Julian Alaphilippe met un terme à sa carrière, la fin d’une ère pour le cyclisme français
CIAO L'ARTISTE•Selon plusieurs médias, le coureur français Julian Alaphilippe a décidé de mettre un terme à sa carrière malgré la dernière année de contrat qu’il lui reste avec l’équipe suisse Tudor Pro Cycling20 Minutes avec AFP
On ne le savait pas encore, mais les tours de roue de Julian Alaphilippe cet été sur le Tour de France étaient certainement ses derniers avant la quille. Le coureur français, double champion du monde et vainqueur de Milan-Sanremo, va mettre en effet un terme à sa carrière à 34 ans et renoncer à sa dernière année de contrat qui court jusqu’en 2027 avec l’équipe suisse Tudor Pro Cycling.

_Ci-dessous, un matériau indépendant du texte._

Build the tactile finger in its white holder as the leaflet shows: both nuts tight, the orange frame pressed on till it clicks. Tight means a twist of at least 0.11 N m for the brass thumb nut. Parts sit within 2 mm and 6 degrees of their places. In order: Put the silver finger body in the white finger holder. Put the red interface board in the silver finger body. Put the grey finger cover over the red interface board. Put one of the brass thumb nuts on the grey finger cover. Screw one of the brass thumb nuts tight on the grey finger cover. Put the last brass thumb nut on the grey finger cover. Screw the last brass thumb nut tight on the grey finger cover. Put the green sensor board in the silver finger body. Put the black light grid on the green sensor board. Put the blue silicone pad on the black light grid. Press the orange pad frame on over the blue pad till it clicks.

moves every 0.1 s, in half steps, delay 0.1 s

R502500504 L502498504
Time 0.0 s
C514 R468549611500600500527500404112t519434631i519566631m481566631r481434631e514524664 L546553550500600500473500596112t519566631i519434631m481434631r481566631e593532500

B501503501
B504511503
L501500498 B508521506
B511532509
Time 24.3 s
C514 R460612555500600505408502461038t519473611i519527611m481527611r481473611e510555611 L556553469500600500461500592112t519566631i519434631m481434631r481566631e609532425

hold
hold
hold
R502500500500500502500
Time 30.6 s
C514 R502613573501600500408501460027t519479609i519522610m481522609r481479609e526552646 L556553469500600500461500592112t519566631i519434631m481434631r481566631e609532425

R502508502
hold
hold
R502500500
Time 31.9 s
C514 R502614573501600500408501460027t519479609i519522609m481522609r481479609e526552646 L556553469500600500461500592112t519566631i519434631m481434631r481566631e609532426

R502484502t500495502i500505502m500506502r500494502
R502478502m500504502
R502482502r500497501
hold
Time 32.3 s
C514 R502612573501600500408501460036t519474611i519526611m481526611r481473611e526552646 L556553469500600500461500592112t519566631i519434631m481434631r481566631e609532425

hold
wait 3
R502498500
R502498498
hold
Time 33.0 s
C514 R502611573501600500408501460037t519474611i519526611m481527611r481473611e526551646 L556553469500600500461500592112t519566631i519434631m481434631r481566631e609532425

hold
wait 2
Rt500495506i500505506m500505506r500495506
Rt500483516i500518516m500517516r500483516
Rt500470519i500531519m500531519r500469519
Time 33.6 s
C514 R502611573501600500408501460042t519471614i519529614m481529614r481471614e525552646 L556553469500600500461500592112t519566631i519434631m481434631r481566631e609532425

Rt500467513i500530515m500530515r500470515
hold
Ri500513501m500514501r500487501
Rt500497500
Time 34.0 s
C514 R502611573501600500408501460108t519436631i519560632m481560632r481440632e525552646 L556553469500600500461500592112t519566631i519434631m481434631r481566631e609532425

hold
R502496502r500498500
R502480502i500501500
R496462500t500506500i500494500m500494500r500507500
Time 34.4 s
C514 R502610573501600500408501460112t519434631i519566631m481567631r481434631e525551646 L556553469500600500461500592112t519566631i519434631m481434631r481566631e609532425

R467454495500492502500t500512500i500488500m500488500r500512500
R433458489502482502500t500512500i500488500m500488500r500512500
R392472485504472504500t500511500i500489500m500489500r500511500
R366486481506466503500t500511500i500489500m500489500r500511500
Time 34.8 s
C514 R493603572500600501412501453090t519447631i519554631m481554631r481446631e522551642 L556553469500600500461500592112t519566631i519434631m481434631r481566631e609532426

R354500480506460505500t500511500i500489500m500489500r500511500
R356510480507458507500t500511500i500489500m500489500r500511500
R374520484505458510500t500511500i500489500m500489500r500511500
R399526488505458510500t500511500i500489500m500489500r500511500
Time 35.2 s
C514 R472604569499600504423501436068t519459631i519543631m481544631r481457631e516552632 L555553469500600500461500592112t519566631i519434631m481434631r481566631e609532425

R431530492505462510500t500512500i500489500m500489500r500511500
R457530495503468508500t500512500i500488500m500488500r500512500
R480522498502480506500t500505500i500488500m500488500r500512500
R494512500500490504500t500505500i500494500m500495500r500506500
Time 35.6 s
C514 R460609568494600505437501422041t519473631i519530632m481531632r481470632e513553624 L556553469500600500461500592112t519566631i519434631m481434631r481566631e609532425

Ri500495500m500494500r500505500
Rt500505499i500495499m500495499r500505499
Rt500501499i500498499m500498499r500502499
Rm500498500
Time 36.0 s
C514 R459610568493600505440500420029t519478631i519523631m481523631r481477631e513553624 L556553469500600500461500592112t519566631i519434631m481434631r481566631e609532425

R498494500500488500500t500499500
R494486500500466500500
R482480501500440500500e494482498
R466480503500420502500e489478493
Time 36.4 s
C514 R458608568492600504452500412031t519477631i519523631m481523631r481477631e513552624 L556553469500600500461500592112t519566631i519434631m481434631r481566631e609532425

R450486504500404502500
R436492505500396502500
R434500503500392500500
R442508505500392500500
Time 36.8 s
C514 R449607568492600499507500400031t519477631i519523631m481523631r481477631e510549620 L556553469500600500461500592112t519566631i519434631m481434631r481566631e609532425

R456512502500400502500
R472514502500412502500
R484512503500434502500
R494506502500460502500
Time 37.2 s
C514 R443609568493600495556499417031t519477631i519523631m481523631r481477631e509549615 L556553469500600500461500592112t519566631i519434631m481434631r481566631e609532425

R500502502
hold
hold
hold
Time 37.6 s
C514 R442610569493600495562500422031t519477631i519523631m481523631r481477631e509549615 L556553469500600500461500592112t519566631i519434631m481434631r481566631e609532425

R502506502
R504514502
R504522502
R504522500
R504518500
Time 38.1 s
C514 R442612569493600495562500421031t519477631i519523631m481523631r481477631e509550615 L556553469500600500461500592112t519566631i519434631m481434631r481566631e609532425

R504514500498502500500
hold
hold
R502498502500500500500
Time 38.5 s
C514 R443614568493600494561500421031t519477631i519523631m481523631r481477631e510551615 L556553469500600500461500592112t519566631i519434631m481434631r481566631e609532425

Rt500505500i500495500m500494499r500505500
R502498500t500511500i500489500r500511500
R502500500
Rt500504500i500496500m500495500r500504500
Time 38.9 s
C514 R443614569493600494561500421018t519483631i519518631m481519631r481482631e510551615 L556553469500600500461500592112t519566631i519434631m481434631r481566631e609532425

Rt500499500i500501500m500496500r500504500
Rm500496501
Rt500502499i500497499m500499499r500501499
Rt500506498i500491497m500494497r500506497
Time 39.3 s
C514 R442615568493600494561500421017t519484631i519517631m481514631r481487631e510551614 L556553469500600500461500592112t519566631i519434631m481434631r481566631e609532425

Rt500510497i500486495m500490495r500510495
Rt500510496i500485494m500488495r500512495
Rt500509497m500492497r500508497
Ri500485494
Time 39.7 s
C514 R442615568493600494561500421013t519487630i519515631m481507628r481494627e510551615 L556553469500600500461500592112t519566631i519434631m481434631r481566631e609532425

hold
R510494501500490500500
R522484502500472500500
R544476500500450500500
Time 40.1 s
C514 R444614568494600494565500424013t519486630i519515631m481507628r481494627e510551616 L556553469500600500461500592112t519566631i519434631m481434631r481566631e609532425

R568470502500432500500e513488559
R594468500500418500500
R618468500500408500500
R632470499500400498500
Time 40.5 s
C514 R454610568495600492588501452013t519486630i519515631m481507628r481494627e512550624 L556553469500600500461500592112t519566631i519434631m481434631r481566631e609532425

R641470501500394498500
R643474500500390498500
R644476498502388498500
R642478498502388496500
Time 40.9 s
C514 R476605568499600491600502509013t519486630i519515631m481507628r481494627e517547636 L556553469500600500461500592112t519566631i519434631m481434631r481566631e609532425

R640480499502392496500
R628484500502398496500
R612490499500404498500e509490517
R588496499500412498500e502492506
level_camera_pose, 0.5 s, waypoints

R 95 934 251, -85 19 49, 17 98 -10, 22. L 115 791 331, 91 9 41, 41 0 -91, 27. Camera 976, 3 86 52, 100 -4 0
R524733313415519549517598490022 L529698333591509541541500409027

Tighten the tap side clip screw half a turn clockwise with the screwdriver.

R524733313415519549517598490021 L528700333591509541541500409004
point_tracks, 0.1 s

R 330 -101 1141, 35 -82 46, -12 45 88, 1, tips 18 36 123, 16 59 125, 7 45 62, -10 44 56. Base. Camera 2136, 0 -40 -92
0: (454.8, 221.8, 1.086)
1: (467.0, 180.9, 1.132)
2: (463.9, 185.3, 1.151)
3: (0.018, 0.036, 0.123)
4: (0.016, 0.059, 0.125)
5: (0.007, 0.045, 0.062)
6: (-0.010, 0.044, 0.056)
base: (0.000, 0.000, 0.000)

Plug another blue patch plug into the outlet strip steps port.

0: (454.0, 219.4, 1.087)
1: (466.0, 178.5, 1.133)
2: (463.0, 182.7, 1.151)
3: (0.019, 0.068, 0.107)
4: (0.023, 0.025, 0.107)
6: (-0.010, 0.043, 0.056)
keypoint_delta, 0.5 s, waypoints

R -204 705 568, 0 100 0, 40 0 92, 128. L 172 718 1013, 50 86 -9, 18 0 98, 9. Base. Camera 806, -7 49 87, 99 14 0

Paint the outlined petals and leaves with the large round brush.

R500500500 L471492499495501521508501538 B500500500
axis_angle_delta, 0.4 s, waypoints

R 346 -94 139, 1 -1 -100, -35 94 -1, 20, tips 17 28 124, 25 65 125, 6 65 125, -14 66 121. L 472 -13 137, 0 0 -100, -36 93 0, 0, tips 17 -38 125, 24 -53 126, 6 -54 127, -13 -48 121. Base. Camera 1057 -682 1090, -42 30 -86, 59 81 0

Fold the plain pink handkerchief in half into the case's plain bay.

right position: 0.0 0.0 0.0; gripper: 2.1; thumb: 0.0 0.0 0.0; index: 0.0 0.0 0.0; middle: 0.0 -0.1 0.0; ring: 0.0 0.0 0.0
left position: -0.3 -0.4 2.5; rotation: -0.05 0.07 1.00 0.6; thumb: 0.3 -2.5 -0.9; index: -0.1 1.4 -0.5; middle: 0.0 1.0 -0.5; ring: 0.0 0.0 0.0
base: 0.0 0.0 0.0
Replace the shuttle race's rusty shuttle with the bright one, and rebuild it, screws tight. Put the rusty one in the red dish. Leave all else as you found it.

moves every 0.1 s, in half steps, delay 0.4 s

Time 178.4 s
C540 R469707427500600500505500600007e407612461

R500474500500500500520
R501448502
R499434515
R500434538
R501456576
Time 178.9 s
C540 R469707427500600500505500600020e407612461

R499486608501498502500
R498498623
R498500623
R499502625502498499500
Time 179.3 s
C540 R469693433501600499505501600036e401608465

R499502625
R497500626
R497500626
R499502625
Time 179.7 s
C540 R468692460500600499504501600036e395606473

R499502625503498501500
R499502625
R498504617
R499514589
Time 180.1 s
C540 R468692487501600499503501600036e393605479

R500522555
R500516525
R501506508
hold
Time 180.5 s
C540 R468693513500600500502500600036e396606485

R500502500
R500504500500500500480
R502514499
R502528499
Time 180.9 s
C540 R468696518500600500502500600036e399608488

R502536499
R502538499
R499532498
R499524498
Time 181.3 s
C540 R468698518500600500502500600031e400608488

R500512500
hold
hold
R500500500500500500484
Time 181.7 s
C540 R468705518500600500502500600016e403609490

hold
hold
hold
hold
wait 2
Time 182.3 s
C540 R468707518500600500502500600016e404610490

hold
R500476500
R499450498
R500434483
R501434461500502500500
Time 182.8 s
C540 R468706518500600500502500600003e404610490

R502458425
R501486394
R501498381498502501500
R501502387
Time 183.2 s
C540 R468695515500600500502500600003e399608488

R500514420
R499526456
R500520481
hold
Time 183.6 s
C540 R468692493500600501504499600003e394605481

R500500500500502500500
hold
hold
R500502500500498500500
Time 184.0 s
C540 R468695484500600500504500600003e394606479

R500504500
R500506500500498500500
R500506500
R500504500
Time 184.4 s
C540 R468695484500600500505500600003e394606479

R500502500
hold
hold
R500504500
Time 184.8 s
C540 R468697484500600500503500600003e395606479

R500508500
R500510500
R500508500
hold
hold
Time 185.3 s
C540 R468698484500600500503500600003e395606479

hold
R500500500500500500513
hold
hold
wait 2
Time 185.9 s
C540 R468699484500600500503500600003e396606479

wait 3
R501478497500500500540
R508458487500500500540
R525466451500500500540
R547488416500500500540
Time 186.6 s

Tout a commencé avec le site spécialisé néerlandais WielerFlits, selon lequel Alaphilippe « envisage sérieusement de mettre un terme à sa carrière » et est même « sur le point de résilier son contrat avec son équipe ». Dans la foulée, L’Equipe est allée plus loin en titrant « Alaphilippe s’arrête là ». « Julian Alaphilippe (34 ans) a décidé de mettre un terme à sa carrière et renonce à sa dernière année de contrat chez Tudor. Le Tour de France était sa dernière course ».
La fin d’une ère pour le cyclisme français
Sollicités par l’AFP, le coureur et son entourage n’ont pas donné suite pour le moment. Si l’information se confirme, et c’est bien le chemin que ça prend, il s’agira de la fin d’une ère pour le cyclisme français, après les départs à la retraite de Thibaut Pinot en 2023 et de Romain Bardet l’an dernier, ces trois coureurs ayant constitué les têtes d’affiche du vélo tricolore ces 15 dernières années.
Et de ces trois champions, Julian Alaphilippe est celui qui compte le plus beau palmarès, avec pour summum ses deux titres de champion du monde, en 2020 à Imola et l’année suivante à Louvain, un doublé inédit pour un Français.
Mais sa plus belle saison, le natif de Saint-Amand-Montrond l’avait déjà connue un an plus tôt, en 2019, avec une place de numéro un mondial et des exploits à la pelle, dans un style plein de panache : un Monument avec Milan-Sanremo au printemps, une deuxième Flèche Wallonne - il en remportera trois en tout –, les Strade Bianche, et surtout un Tour de France magnifique avec quatorze jours passés en jaune (dix-huit au total durant sa carrière) et deux victoires d’étape, dont un en contre-la-montre à Pau. Une édition 2019 terminée à la 5e place, après avoir fait rêver le public français, en duo avec Pinot.
Des chutes qui ternissent la fin de son histoire
Vainqueur de six étapes au total dans la Grande Boucle, Alaphilippe a aussi levé les bras une fois sur le Tour d’Espagne, dès 2017, et sur le Tour d’Italie sept ans plus tard. Mais sa carrière a aussi eu son lot de malheurs, avec plusieurs chutes, la plus terrible en 2022, à 80 km/h lors de Liège-Bastogne-Liège.
Dès lors, plus rien ne fut comme avant, malgré une tentative de relance l’an passé dans la modeste formation suisse Tudor, et une dernière participation le mois dernier au Tour de France, terminé au-delà de la 100e place et manifestement las : « Il n’y a rien d’officiel, mais il ne faut pas s’attendre à me revoir » sur la Grande Boucle, avait-il dit. Il ne faut désormais plus s’attendre à la voir nulle part.